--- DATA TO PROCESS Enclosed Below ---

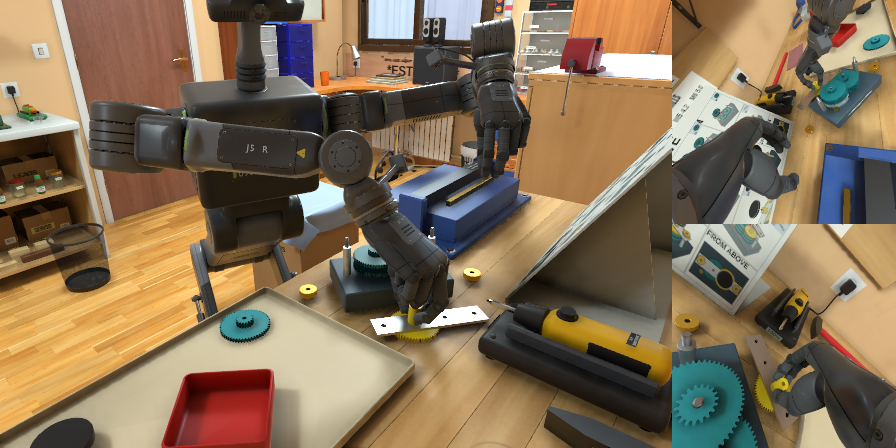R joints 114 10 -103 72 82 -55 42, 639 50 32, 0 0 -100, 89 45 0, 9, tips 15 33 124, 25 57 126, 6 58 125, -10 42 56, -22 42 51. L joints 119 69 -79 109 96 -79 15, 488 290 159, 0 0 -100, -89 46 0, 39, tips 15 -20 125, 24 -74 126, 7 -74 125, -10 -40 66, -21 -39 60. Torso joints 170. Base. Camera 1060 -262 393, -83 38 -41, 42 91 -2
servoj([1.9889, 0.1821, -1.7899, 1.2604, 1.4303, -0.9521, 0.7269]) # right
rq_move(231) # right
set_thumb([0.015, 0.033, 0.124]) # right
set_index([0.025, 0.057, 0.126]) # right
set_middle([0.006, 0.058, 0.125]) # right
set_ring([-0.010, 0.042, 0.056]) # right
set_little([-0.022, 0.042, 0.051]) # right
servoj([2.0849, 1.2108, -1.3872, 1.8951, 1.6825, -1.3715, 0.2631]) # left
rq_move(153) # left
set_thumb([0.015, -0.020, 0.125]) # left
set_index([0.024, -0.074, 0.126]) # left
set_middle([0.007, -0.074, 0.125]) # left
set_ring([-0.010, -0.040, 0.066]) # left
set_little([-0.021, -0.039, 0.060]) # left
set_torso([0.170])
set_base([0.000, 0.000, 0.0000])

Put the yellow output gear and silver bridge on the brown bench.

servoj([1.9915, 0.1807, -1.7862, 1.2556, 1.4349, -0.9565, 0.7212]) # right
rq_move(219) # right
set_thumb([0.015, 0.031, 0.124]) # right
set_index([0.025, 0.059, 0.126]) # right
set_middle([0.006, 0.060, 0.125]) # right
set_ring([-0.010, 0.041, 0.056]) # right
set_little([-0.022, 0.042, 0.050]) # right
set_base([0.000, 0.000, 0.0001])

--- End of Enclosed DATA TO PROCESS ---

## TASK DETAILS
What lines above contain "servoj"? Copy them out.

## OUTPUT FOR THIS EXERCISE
servoj([1.9889, 0.1821, -1.7899, 1.2604, 1.4303, -0.9521, 0.7269]) # right
servoj([2.0849, 1.2108, -1.3872, 1.8951, 1.6825, -1.3715, 0.2631]) # left
servoj([1.9915, 0.1807, -1.7862, 1.2556, 1.4349, -0.9565, 0.7212]) # right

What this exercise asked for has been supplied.